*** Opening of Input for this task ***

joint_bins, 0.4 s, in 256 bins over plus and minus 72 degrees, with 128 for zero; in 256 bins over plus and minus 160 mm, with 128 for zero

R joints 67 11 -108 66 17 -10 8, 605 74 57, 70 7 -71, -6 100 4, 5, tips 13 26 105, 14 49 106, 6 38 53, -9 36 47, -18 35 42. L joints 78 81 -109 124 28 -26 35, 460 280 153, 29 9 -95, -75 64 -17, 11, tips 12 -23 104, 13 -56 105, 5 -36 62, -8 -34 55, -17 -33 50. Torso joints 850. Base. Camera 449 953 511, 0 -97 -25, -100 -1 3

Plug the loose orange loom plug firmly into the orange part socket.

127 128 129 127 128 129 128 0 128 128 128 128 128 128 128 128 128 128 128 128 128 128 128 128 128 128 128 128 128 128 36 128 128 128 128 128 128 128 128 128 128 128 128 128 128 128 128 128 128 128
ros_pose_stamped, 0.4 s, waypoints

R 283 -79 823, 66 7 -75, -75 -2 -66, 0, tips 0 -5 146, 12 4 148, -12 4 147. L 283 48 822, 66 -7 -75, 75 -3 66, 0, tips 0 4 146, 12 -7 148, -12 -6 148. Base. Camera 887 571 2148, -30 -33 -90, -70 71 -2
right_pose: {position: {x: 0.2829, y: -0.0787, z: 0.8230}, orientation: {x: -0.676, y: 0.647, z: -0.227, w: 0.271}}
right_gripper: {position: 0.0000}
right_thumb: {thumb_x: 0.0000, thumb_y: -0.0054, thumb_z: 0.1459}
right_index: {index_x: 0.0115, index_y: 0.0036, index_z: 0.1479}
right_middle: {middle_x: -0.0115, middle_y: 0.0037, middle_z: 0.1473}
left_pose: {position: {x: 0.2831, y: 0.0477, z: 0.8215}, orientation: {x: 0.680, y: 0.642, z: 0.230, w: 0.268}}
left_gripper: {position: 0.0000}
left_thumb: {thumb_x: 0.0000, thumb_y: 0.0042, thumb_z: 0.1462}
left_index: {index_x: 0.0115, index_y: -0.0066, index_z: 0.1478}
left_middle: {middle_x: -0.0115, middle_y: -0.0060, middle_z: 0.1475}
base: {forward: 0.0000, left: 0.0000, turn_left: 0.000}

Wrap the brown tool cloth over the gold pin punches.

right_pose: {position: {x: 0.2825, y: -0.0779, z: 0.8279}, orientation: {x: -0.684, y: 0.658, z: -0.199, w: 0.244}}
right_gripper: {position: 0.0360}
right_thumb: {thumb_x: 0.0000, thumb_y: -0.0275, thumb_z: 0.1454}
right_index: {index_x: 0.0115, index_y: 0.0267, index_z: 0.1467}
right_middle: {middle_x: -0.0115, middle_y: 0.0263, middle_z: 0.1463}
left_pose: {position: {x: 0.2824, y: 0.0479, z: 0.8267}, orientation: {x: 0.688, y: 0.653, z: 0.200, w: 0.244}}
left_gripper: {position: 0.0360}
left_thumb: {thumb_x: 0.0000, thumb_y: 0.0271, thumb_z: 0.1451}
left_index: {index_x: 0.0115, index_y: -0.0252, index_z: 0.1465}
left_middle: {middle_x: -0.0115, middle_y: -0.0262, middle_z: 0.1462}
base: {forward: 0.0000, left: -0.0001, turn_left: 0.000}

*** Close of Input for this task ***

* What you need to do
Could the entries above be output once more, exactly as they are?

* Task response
joint_bins, 0.4 s, in 256 bins over plus and minus 72 degrees, with 128 for zero; in 256 bins over plus and minus 160 mm, with 128 for zero

R joints 67 11 -108 66 17 -10 8, 605 74 57, 70 7 -71, -6 100 4, 5, tips 13 26 105, 14 49 106, 6 38 53, -9 36 47, -18 35 42. L joints 78 81 -109 124 28 -26 35, 460 280 153, 29 9 -95, -75 64 -17, 11, tips 12 -23 104, 13 -56 105, 5 -36 62, -8 -34 55, -17 -33 50. Torso joints 850. Base. Camera 449 953 511, 0 -97 -25, -100 -1 3

Plug the loose orange loom plug firmly into the orange part socket.

127 128 129 127 128 129 128 0 128 128 128 128 128 128 128 128 128 128 128 128 128 128 128 128 128 128 128 128 128 128 36 128 128 128 128 128 128 128 128 128 128 128 128 128 128 128 128 128 128 128
ros_pose_stamped, 0.4 s, waypoints

R 283 -79 823, 66 7 -75, -75 -2 -66, 0, tips 0 -5 146, 12 4 148, -12 4 147. L 283 48 822, 66 -7 -75, 75 -3 66, 0, tips 0 4 146, 12 -7 148, -12 -6 148. Base. Camera 887 571 2148, -30 -33 -90, -70 71 -2
right_pose: {position: {x: 0.2829, y: -0.0787, z: 0.8230}, orientation: {x: -0.676, y: 0.647, z: -0.227, w: 0.271}}
right_gripper: {position: 0.0000}
right_thumb: {thumb_x: 0.0000, thumb_y: -0.0054, thumb_z: 0.1459}
right_index: {index_x: 0.0115, index_y: 0.0036, index_z: 0.1479}
right_middle: {middle_x: -0.0115, middle_y: 0.0037, middle_z: 0.1473}
left_pose: {position: {x: 0.2831, y: 0.0477, z: 0.8215}, orientation: {x: 0.680, y: 0.642, z: 0.230, w: 0.268}}
left_gripper: {position: 0.0000}
left_thumb: {thumb_x: 0.0000, thumb_y: 0.0042, thumb_z: 0.1462}
left_index: {index_x: 0.0115, index_y: -0.0066, index_z: 0.1478}
left_middle: {middle_x: -0.0115, middle_y: -0.0060, middle_z: 0.1475}
base: {forward: 0.0000, left: 0.0000, turn_left: 0.000}

Wrap the brown tool cloth over the gold pin punches.

right_pose: {position: {x: 0.2825, y: -0.0779, z: 0.8279}, orientation: {x: -0.684, y: 0.658, z: -0.199, w: 0.244}}
right_gripper: {position: 0.0360}
right_thumb: {thumb_x: 0.0000, thumb_y: -0.0275, thumb_z: 0.1454}
right_index: {index_x: 0.0115, index_y: 0.0267, index_z: 0.1467}
right_middle: {middle_x: -0.0115, middle_y: 0.0263, middle_z: 0.1463}
left_pose: {position: {x: 0.2824, y: 0.0479, z: 0.8267}, orientation: {x: 0.688, y: 0.653, z: 0.200, w: 0.244}}
left_gripper: {position: 0.0360}
left_thumb: {thumb_x: 0.0000, thumb_y: 0.0271, thumb_z: 0.1451}
left_index: {index_x: 0.0115, index_y: -0.0252, index_z: 0.1465}
left_middle: {middle_x: -0.0115, middle_y: -0.0262, middle_z: 0.1462}
base: {forward: 0.0000, left: -0.0001, turn_left: 0.000}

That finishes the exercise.